Also also also, What hyperparameters should i focus on? Batch size, learning rates, bCR weights, R1?

LR and r1.

TheGullahanMaster commented 2 years ago

Thank you so much for the help, will try it as well. Say, the paper says you will start to see advantages of StyleSwin on 256x256 or higher. What are the results expected on smaller ones, like 128x128, or 64x64? Are they still very good? So far it seems pretty good, but the smallest i tried was 128x128. (MNIST i simply upscaled)

We have tried our model on 64x64 resolution in early exploration, the results are also competitive. Note that the best hyperparameters are different on each resolution, you may need to tune the hyper-param to obtain the best performance.

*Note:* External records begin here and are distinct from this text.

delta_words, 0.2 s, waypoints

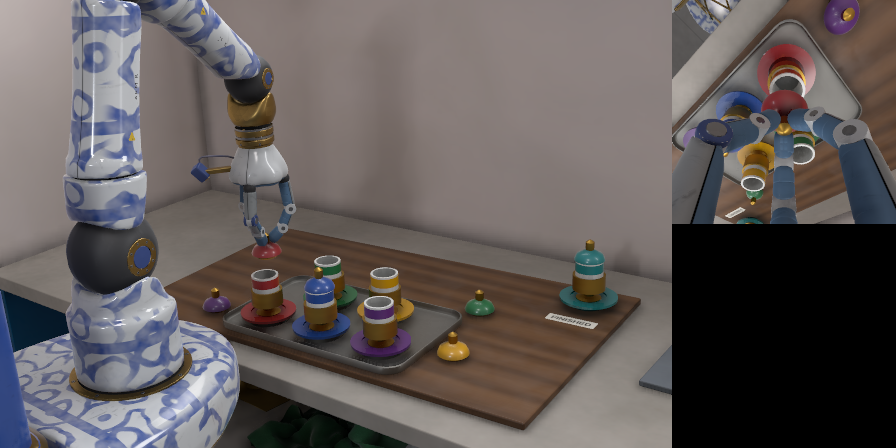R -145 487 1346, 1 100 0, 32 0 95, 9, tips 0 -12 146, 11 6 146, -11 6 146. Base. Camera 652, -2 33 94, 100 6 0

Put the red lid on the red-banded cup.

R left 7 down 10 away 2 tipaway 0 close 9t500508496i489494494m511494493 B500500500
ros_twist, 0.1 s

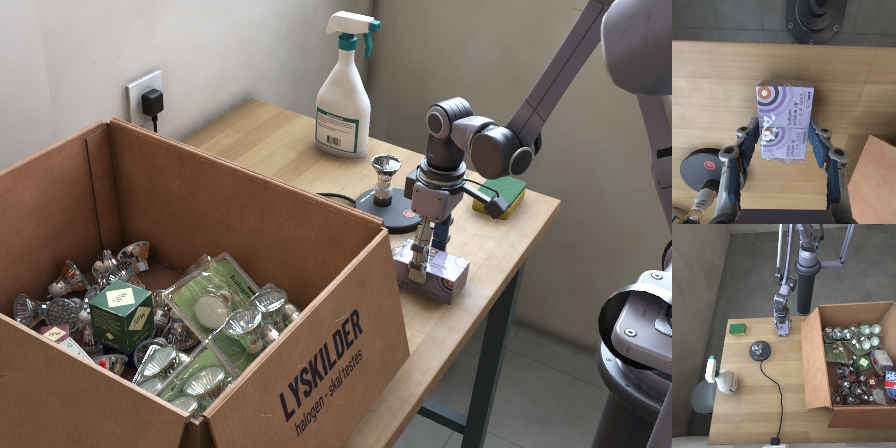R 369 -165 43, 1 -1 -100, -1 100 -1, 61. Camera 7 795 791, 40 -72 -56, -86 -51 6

You have mentioned in the previous "issue" (more like a discussion) that you've tried 64x64 at the beginning and it showed competitive performance. What hyperparameters did you use(channels, etc...)? Were they the same as they are now? Also, which dataset did you try with it?

Same hyper-params as FFHQ-256. We tried on FFHQ-64.

Did you you keep the channels as they are in StyleGAN? (512 for 4x4, 512 for 8x8, 512 for 16x16, 512 for 32x32, 256 for 64x64)

ForeverFancy commented 2 years ago

Yeah.

TheGullahanMaster commented 2 years ago

Thanks for reply :+1: